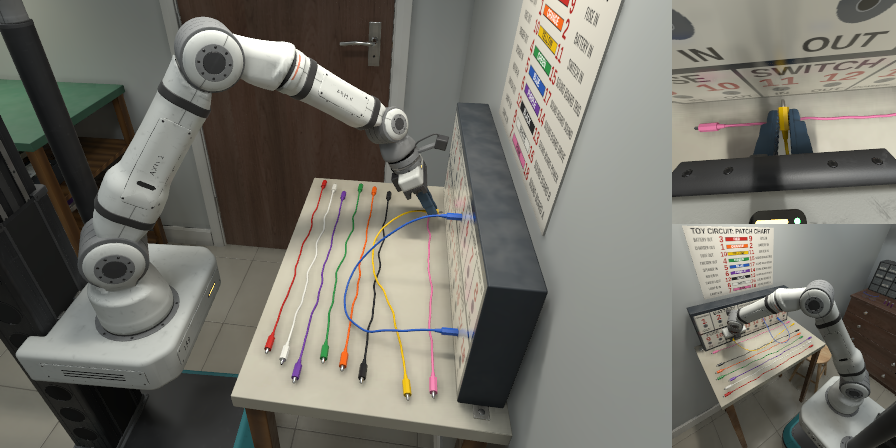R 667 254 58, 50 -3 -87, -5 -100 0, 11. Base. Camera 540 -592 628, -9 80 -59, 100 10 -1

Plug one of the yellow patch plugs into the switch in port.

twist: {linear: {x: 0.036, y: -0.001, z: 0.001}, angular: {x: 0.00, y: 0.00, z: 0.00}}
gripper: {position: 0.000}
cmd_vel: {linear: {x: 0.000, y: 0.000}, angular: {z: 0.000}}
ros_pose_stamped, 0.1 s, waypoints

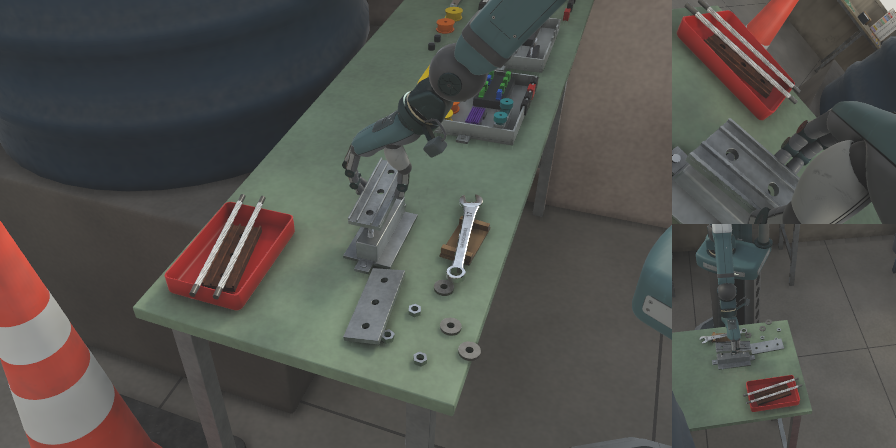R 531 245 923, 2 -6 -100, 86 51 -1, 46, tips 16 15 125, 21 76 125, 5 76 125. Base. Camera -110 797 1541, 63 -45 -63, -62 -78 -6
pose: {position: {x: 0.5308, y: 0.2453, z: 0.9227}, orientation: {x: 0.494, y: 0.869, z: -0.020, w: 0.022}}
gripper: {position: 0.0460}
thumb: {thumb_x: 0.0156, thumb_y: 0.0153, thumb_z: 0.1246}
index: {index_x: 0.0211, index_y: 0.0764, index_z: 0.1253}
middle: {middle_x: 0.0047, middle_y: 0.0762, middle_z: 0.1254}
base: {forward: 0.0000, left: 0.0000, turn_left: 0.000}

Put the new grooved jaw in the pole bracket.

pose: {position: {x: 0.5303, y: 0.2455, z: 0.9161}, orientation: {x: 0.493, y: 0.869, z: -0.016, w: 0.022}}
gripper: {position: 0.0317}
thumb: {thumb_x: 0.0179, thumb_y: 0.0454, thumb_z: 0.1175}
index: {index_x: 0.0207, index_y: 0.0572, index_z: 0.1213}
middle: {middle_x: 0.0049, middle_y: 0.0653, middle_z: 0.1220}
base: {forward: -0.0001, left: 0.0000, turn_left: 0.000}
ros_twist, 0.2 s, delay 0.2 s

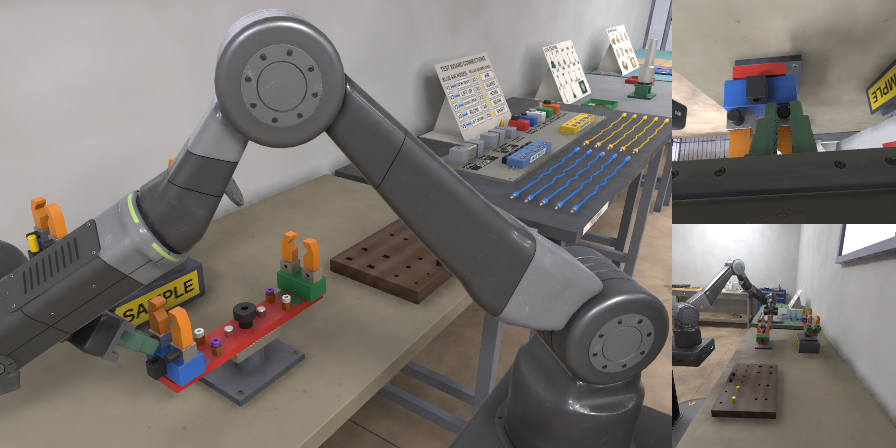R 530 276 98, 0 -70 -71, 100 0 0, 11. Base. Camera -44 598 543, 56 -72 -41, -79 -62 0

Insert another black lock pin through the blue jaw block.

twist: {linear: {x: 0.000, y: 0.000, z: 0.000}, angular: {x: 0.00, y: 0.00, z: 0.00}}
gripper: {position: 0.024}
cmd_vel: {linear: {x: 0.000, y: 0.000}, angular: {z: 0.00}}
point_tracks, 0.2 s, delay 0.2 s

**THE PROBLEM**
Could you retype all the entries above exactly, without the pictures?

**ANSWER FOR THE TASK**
R 667 254 58, 50 -3 -87, -5 -100 0, 11. Base. Camera 540 -592 628, -9 80 -59, 100 10 -1

Plug one of the yellow patch plugs into the switch in port.

twist: {linear: {x: 0.036, y: -0.001, z: 0.001}, angular: {x: 0.00, y: 0.00, z: 0.00}}
gripper: {position: 0.000}
cmd_vel: {linear: {x: 0.000, y: 0.000}, angular: {z: 0.000}}
ros_pose_stamped, 0.1 s, waypoints

R 531 245 923, 2 -6 -100, 86 51 -1, 46, tips 16 15 125, 21 76 125, 5 76 125. Base. Camera -110 797 1541, 63 -45 -63, -62 -78 -6
pose: {position: {x: 0.5308, y: 0.2453, z: 0.9227}, orientation: {x: 0.494, y: 0.869, z: -0.020, w: 0.022}}
gripper: {position: 0.0460}
thumb: {thumb_x: 0.0156, thumb_y: 0.0153, thumb_z: 0.1246}
index: {index_x: 0.0211, index_y: 0.0764, index_z: 0.1253}
middle: {middle_x: 0.0047, middle_y: 0.0762, middle_z: 0.1254}
base: {forward: 0.0000, left: 0.0000, turn_left: 0.000}

Put the new grooved jaw in the pole bracket.

pose: {position: {x: 0.5303, y: 0.2455, z: 0.9161}, orientation: {x: 0.493, y: 0.869, z: -0.016, w: 0.022}}
gripper: {position: 0.0317}
thumb: {thumb_x: 0.0179, thumb_y: 0.0454, thumb_z: 0.1175}
index: {index_x: 0.0207, index_y: 0.0572, index_z: 0.1213}
middle: {middle_x: 0.0049, middle_y: 0.0653, middle_z: 0.1220}
base: {forward: -0.0001, left: 0.0000, turn_left: 0.000}
ros_twist, 0.2 s, delay 0.2 s

R 530 276 98, 0 -70 -71, 100 0 0, 11. Base. Camera -44 598 543, 56 -72 -41, -79 -62 0

Insert another black lock pin through the blue jaw block.

twist: {linear: {x: 0.000, y: 0.000, z: 0.000}, angular: {x: 0.00, y: 0.00, z: 0.00}}
gripper: {position: 0.024}
cmd_vel: {linear: {x: 0.000, y: 0.000}, angular: {z: 0.00}}
point_tracks, 0.2 s, delay 0.2 s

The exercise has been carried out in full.